(Yicai Global) July 20 -- The infringement squabble dribbling between Qiaodan Sports Co. and basketball legend Michael Jordan has once again bounced over into the spotlight.
This grudge rematch, though, ain't one-on-one.
The tip-off took place when Shanghai Fangda Partners (Beijing Office) served a demand letter on the Sports Bureau of Tianjin Municipality and the Organizing Committee of China's 13th National Games, with Michael Jeffrey Jordan's authorization, bjgy.chinacourt.org reported July 19.
Qiaodan decided the defendants, via this demand letter, had gotten up in its face, dissed it and all but called it a punk and a chump, so it haled Jordan and his law firm Fangda Partners (Beijing Office) onto the court, or rather into court -- its home court, in fact, of Quanzhou in China's southeastern Fujian province.
The knock-off sports shoe peddler is now demanding that the defendants desist from their dastardly defamatory deeds, apologize and restore the company's reputation. This last demand represents a rather tall order, a legal analyst with knowledge of the case has assured Yicai Global.
Qiaodan is also asserting compensation claims for emotional distress -- yes, companies in China do have feelings, even those unable to recognize that humans may also -- and to recoup expenses incurred in protecting its "rights" in the amount of USD165,000 (CNY1,100,000).

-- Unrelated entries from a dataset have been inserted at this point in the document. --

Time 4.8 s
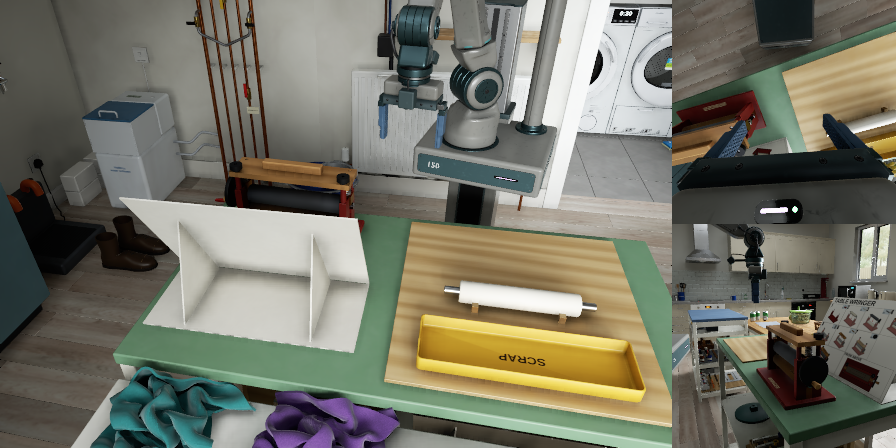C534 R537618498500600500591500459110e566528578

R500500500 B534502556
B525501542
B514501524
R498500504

China's Supreme Court passed an underlying Dec. 8 judgment on the 10 administrative disputes arising over the trademark covering the name Michael Jeffrey Jordan. The Court held that Jordan owns the rights to his own name only as it is transliterated into Chinese and written in Chinese characters (乔丹), but not as it appears in the Romanized Chinese phonetic script (Hanyu Pinyin) as 'QIAODAN' and 'qiaodan,' respectively. It thus allowed Qiaodan to keep using the trademark Jordan claimed constituted infringement, except ironically in its Chinese-character version, to which the court conferred on Jordan exclusive rights. This ruling must have left the NBA icon feeling flabbergasted and with his tongue hanging out, this time in shock.
Qiaodan was understandably feeling a tad ornery because the earlier legal action had delayed its much-anticipated listing on the Shanghai exchange, after the China Securities Regulatory Commission (CSRC) had awarded it a free throw. The bourse was of course feeling a bit antsy about Jordan pulling off a snatch job to reclaim His Airness' own name -- Qiaodan's only real asset, which is paradoxically an intangible one.
Shanghai Fangda Partners (Beijing Office) then served the demand letter on Feb. 9. It invoked Jordan's intellectual property rights and urged the organizing committee to slam-dunk Qiaodan as an event sponsor and break its backboard, the official Global Times reported. Qiaodan countered that the letter was inconsistent with objective facts and the Supreme Court's decision, twisted and imposed a warped interpretation on the wording of court rulings, disparagingly commented on and even wantonly defamed the company's reputation in a blatant attempt to tortiously interfere with and seek to unlawfully end its cooperation with the Sports Bureau of Tianjin Municipality and the organizing committee. It further charged that Fangda Partners (Beijing Office) had sloughed off its due professionalism and diligence by "confounding wrong with right, misleading others, and impairing the firm's reputation."
Qiaodan had, mind you, among its 100 alleged infringements also registered the names of Michael Jordan's sons as trademarks and his jersey, which the Chicago Bulls retired -- number 23 -- thus quite literally stripping the very shirt off his back. This numerological talisman now appears as a frequent adjunct in Qiaodan's ads.
The sums at stake are huge, as Jordan's status as a household name in China suggests. Basketball is extremely popular and Qiaodan has outlets all over the country, but no public information is available pre-listing as to its earnings or market value. Both however must be vast or CSRC would never have given it the go-public whistle.
The ref's decision in this first half is now still 'up in the air.' Whatever the outcome, however, Jordan v. Qiaodan -- like Dickens' oddly-homophonic case of Jarndyce v. Jarndyce -- seems fated to enjoy considerable longevity, and it is undoubtedly bunched up to bounce back up to the Supreme Court once again, at least.
Whether this case will ultimately be inducted into the Hall of Fame or of Infamy presents another question entirely.